“Union construction is caught between a rock and a hard place,” says LIUNA General President Terence M. O’Sullivan, reacting to a report last month that the cost of providing health care to employees in the United States has risen 11.2 percent in 2004.
The report, prepared by the well-respected Kaiser Family Foundation and Health Research and Education Trust, is based on an annual survey of 3000 companies.
“In America, health care traditionally is part of a worker’s compensation package,” O’Sullivan explains. “Along with good union wages, it’s what allows Laborers to be part of the middle class. In our industry, through collective bargaining, employers contribute to jointly managed health and welfare funds that, in turn, purchase and provide health care coverage to our members.
“However,” O’Sullivan continues, “as health care costs soar to record heights, our contractors are squeezed. They can’t sustain both increased contributions and meaningful wage increases. To a large extent, all of us – contractors and Laborers, alike – are forced to choose between higher wages and continued health care coverage.”
In Canada and most other industrialized nations, the problem for union labor is not so acute because health care coverage is provided in whole or substantial part by the government. Though costs are rising in these nations, they are absorbed by the state and, thus, are not pitted against wages in collective bargaining.

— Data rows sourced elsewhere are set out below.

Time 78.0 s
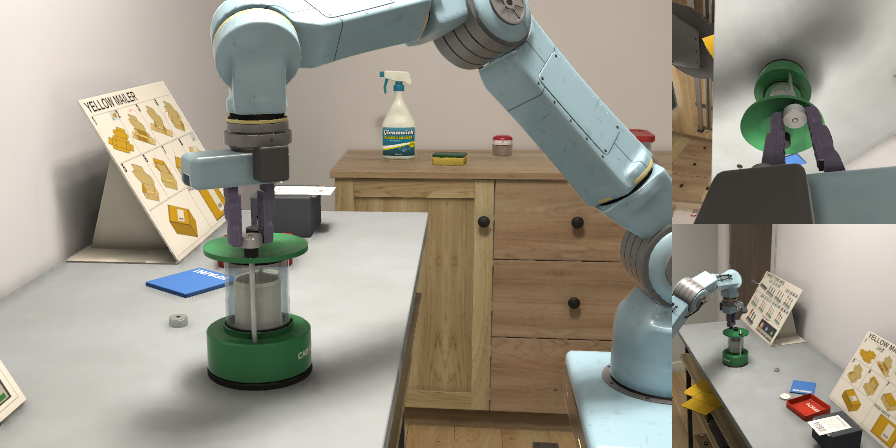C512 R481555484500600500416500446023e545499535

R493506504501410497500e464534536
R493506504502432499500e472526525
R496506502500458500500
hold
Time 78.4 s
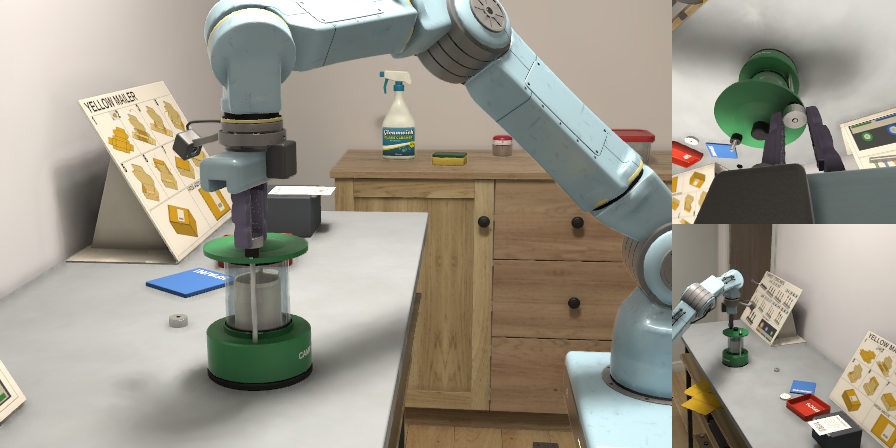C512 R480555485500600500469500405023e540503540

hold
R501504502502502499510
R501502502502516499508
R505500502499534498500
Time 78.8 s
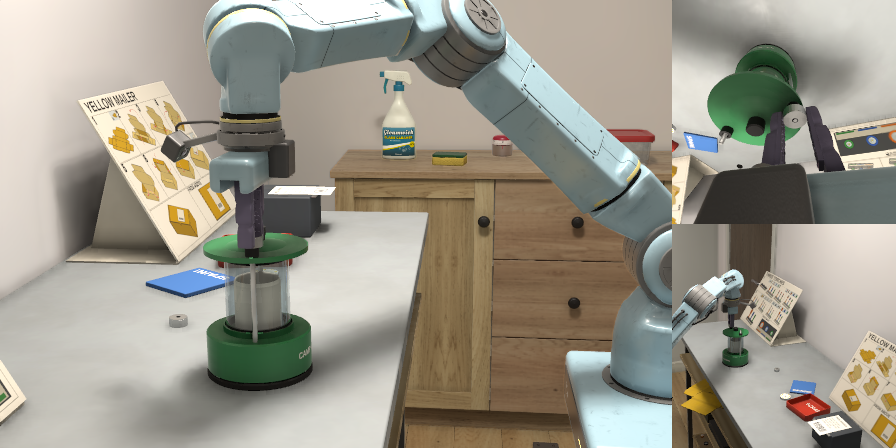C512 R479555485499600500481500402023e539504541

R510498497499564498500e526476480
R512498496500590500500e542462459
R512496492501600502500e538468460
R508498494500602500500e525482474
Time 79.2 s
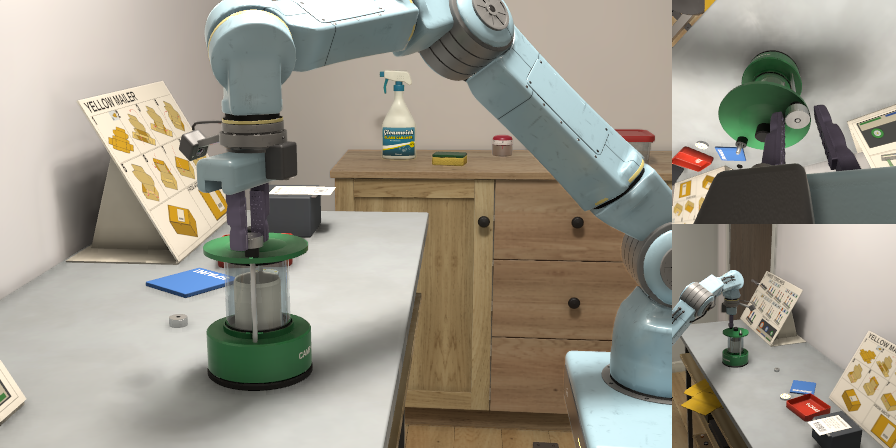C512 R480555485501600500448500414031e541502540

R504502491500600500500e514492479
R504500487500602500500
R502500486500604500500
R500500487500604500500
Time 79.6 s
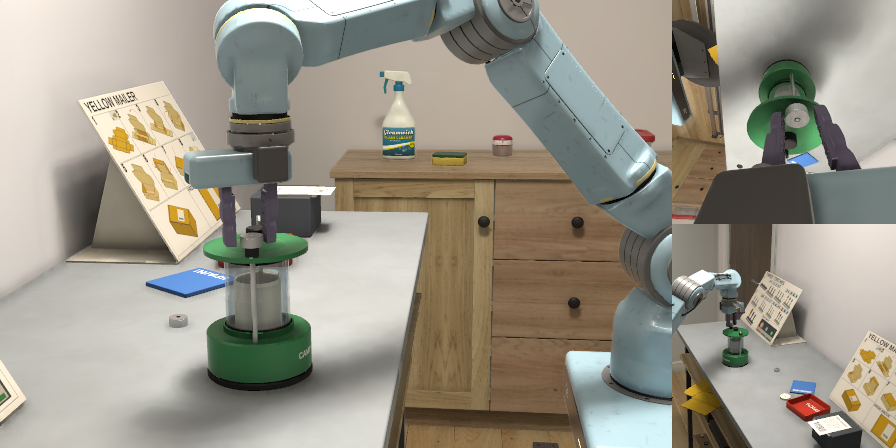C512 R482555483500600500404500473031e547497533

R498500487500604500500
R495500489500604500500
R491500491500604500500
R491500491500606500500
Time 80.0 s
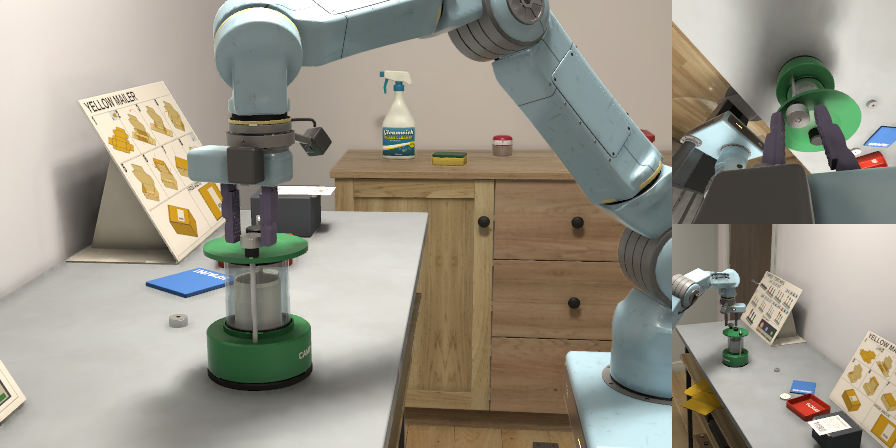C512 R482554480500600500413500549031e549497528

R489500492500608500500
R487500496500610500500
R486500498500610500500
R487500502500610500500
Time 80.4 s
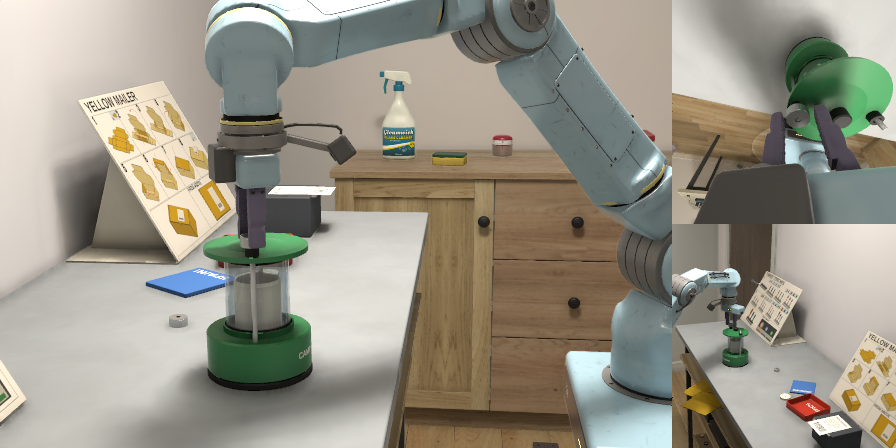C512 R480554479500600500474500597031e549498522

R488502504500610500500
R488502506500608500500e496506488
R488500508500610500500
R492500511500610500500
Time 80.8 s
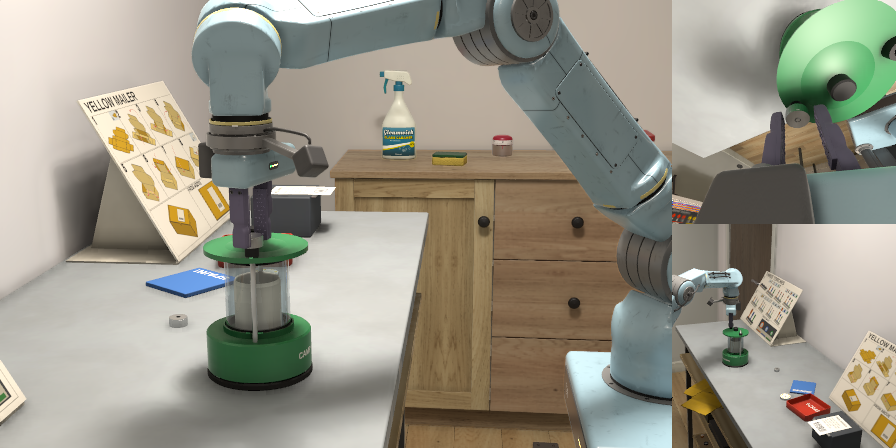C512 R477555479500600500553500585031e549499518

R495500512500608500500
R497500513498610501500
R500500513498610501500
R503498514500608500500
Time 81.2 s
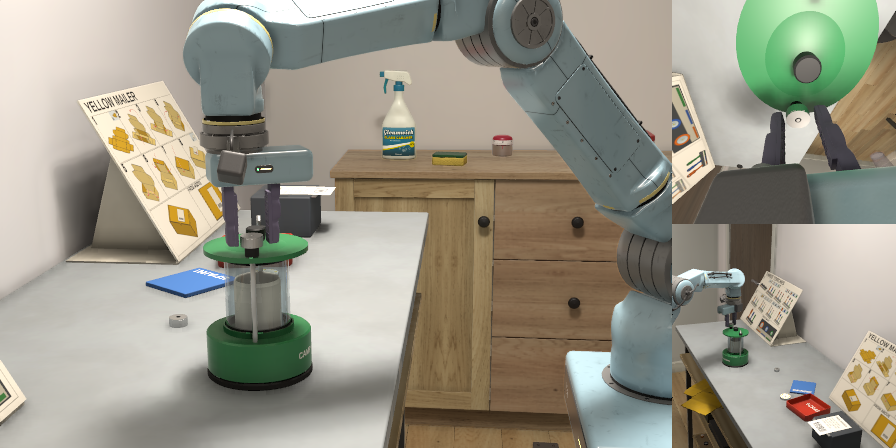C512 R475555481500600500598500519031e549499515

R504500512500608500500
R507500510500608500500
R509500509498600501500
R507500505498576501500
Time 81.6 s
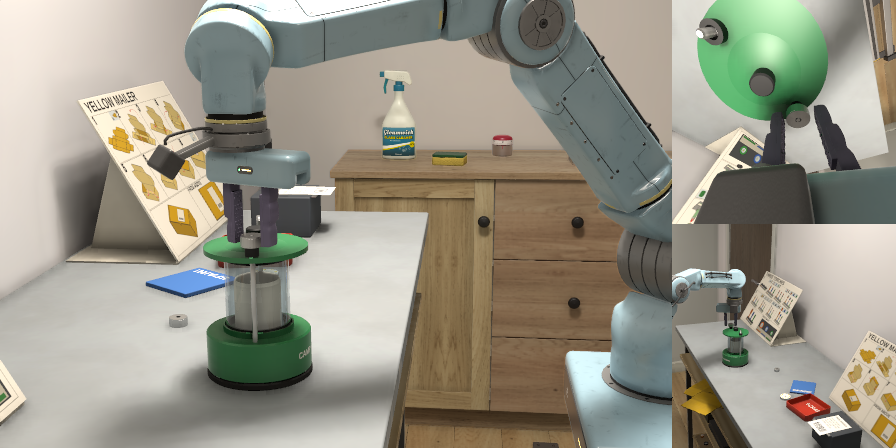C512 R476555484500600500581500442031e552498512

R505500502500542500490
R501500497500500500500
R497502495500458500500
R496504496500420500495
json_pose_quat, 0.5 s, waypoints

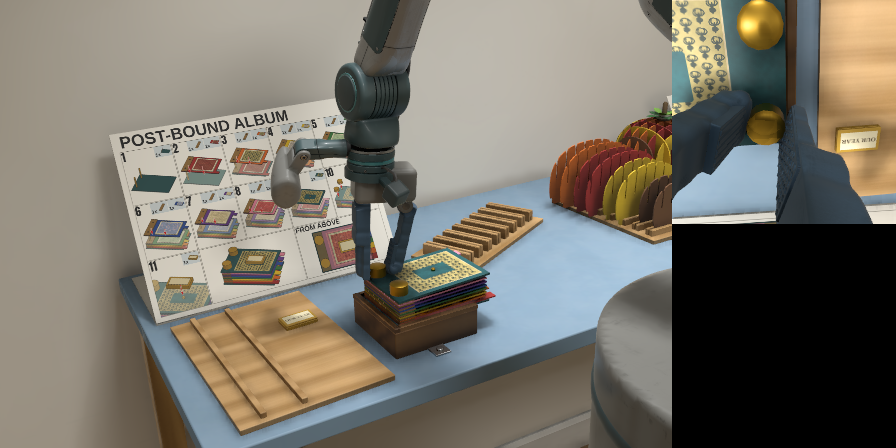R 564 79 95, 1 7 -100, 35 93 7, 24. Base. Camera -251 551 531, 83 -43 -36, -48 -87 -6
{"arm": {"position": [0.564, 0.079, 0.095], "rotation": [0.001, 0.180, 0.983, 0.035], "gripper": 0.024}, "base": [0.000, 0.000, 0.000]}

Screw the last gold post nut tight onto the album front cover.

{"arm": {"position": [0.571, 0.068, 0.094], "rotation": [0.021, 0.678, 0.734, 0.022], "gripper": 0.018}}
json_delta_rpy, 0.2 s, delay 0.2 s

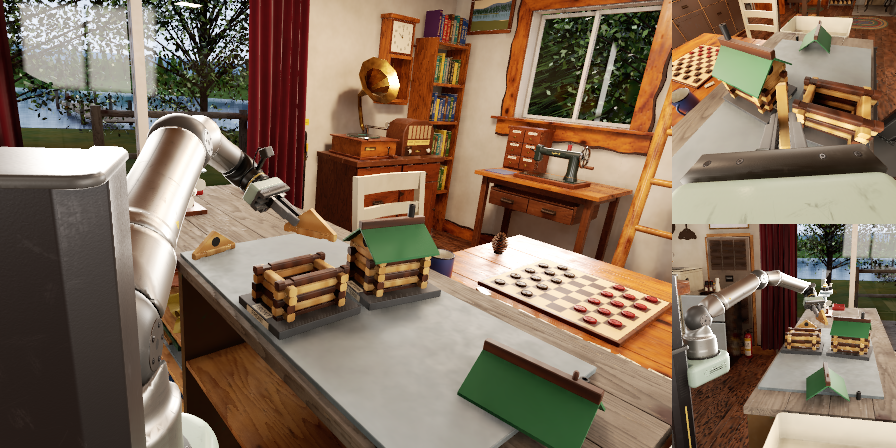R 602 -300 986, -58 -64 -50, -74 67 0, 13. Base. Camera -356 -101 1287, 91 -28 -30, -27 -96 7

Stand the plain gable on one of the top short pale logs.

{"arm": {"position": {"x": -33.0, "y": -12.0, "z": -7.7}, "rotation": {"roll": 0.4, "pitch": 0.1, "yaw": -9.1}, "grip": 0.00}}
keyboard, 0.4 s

In the U.S., however, non-union companies that choose not to support health care for their employees can choose, instead, to raise wages and, on that score, improve their competitive position among workers who believe they can do without health care – in particular, younger workers without families and dependents. Thus, the American system of privately-financed health care works against union contractors.
On the other hand, of course, for older workers and those with dependents, the fact that a company provides health coverage may be more important than a wage increase. This can encourage retention of the workforce and, in particular, retention of older, more seasoned workers.
Nevertheless, as other costs of living rise, even veteran workers who want health care also need wage hikes.
“The U.S. government is the biggest purchaser of health care services,” says O’Sullivan who, in his role as chairman of the Union Labor Life Insurance Company, is intimately involved in the issues of health insurance and its costs. “The government should take the lead in controlling these cost increases and ensuring broad coverage for all Americans. That would alleviate pressure on LIUNA health and welfare funds, provide a more level playing field for our signatory employers as they compete with non-union outfits and allow our members a better opportunity to improve their standard of living through efficient, productive and safety-conscious work.”
As the U.S. elections approach, health care is a key issue among many potential voters. Those without health coverage – including the bulk of laborers who work for non-union companies – have an interest in securing it. Those with coverage, such as Laborers, have an interest in controlling its rising costs.
Both candidates are addressing the issue, though more from a values orientation than with detailed plans to solve the problem.
In a typical statement, Democratic candidate Senator John Kerry, in a comment to the New York Times (September 10), blamed the Bush administration, saying, “It’s wrong to allow skyrocketing health care costs to choke off new jobs, eat up family incomes and leave millions uninsured.”
In contrast, a spokesperson for the Bush-Cheney campaign was quoted as saying, “The president’s approach to this is a consumer-driven approach, and John Kerry’s philosophy is to shift the decision-making power to the federal government and shift the financial burden to the taxpayer.”
The 11.2 percent increase so far in 2004 is somewhat less than the 13.9 percent increase last year. This is the first decline in the rate of increase since 1996. However, experts generally expect costs to continue their rising trend.
The cost of average family coverage in a preferred provider network, the most common type of health care plan, is now $10,217. Nationwide, employees contribute 26.3 percent of this cost. Employers pick up the rest.
This hurts small companies, typical in construction, the most, and fewer are offering health benefits. Only 61 percent of companies of all sizes offer coverage, compared to 65 percent in 2001. About 132 million workers, up from 127 million in 2001, are without coverage.